When generating dashboard specs or markup, explicitly avoid:

  • Emoji, ASCII art, or whimsical icons in titles, labels, or legends.
  • Phrases like “Here’s a neat chart I made for you” or “Let’s explore your data.”
  • Redundant subheadings such as:
    • “Section 1: Overview” immediately followed by a card titled “Overview.”
  • Over-nesting:
    • More than two levels of tabs or accordions.
    • Multiple carousels of charts.
  • Overly verbose descriptions of each widget.
    • Keep annotations 1–2 sentences max, only where truly needed.
  • Auto-generated-feeling “insights paragraphs” unless the user specifically asks for written insights.

Instead, favor:

  • Plain, professional labels and section titles.
  • A small set of clearly explained widgets.
  • Straightforward, actionable annotations (e.g., “Error rate exceeded SLO on 3 of the last 7 days.”).

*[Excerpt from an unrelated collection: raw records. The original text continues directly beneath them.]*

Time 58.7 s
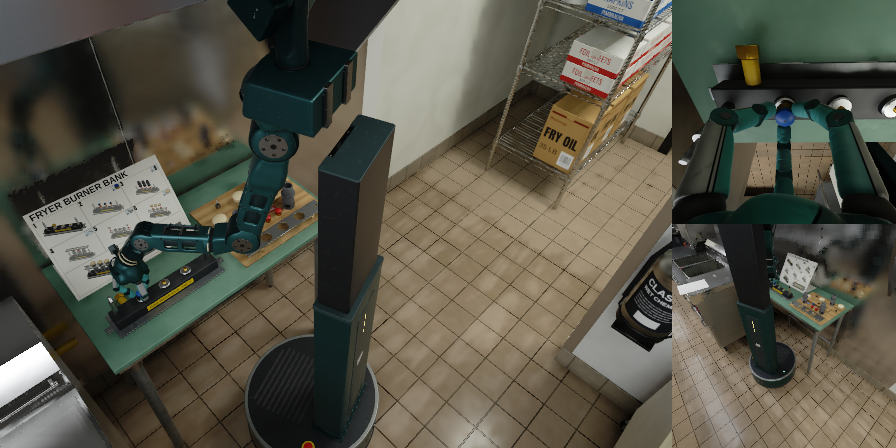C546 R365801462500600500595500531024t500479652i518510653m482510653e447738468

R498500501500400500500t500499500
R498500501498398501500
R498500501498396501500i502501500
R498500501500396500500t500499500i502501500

Step-by-step workflow for the agent

When asked to design or refine a project dashboard:

  1. Clarify the core questions and audience.
    • Infer from context or ask for 2–4 core questions.
  2. List candidate metrics grouped into usage, reliability, and status.
  3. Select and prioritize:
    • Choose at most 6 KPIs, 3 charts, and 1–2 tables for the first version.
  4. Define layout and hierarchy:
    • Arrange in the 3-layer structure: Health KPIs → Trends → Detailed status.
  5. Specify widgets precisely:
    • For each widget, specify:
      • Type (KPI, line chart, bar chart, table).
      • Query/fields.
      • Time range and filters.
      • Exact title and labels.
  6. Check for noise and redundancy:
    • Remove or merge low-value or overlapping widgets.
    • Simplify labels and ensure consistent naming.
  7. Describe how to use the dashboard:
    • 3–5 bullet points explaining typical workflows (e.g., morning health check, incident review, release validation).

Always optimize for clarity, scan-ability, and decision support over decoration.